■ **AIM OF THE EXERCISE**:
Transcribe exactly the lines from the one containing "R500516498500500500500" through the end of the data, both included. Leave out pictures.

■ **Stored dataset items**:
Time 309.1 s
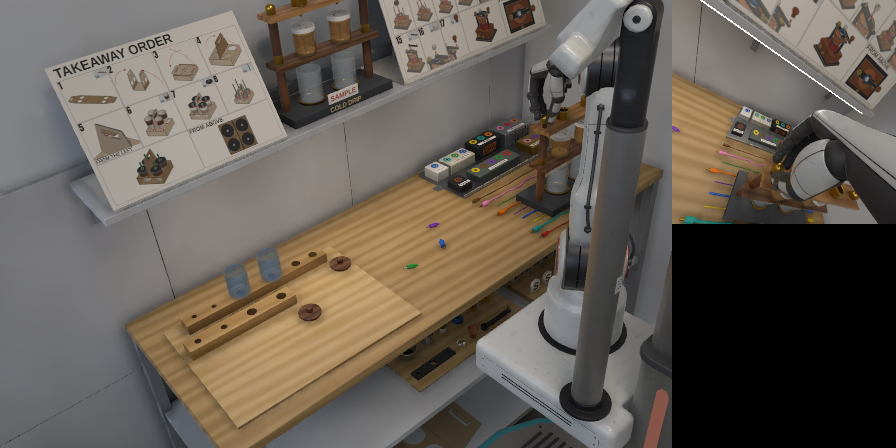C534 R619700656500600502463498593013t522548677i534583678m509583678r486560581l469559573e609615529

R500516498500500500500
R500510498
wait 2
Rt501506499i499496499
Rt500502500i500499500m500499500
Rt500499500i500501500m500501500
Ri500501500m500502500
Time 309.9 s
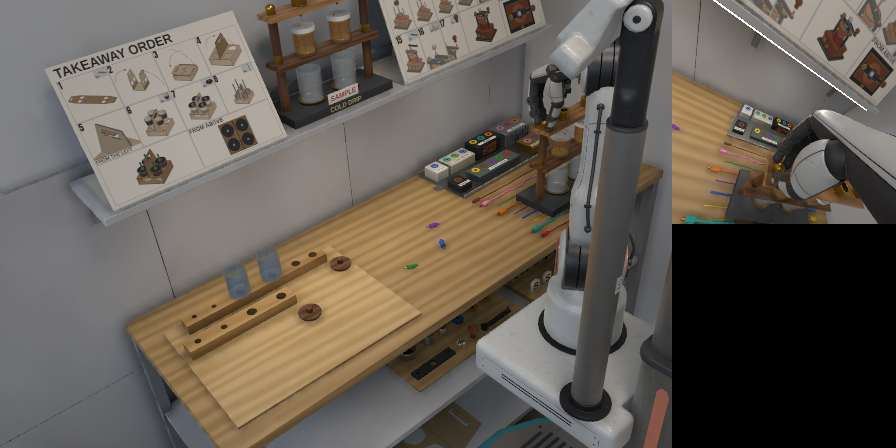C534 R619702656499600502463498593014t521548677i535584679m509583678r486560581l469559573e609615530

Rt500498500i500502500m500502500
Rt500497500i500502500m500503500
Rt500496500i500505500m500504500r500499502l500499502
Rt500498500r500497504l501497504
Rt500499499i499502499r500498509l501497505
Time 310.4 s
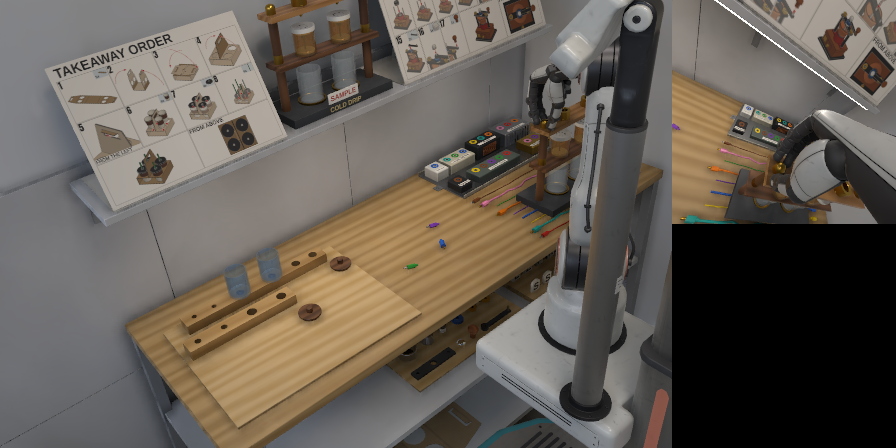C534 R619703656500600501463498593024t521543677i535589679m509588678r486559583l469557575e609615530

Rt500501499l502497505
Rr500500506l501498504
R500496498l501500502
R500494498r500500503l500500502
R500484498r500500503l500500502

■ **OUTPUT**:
R500516498500500500500
R500510498
wait 2
Rt501506499i499496499
Rt500502500i500499500m500499500
Rt500499500i500501500m500501500
Ri500501500m500502500
Time 309.9 s
C534 R619702656499600502463498593014t521548677i535584679m509583678r486560581l469559573e609615530

Rt500498500i500502500m500502500
Rt500497500i500502500m500503500
Rt500496500i500505500m500504500r500499502l500499502
Rt500498500r500497504l501497504
Rt500499499i499502499r500498509l501497505
Time 310.4 s
C534 R619703656500600501463498593024t521543677i535589679m509588678r486559583l469557575e609615530

Rt500501499l502497505
Rr500500506l501498504
R500496498l501500502
R500494498r500500503l500500502
R500484498r500500503l500500502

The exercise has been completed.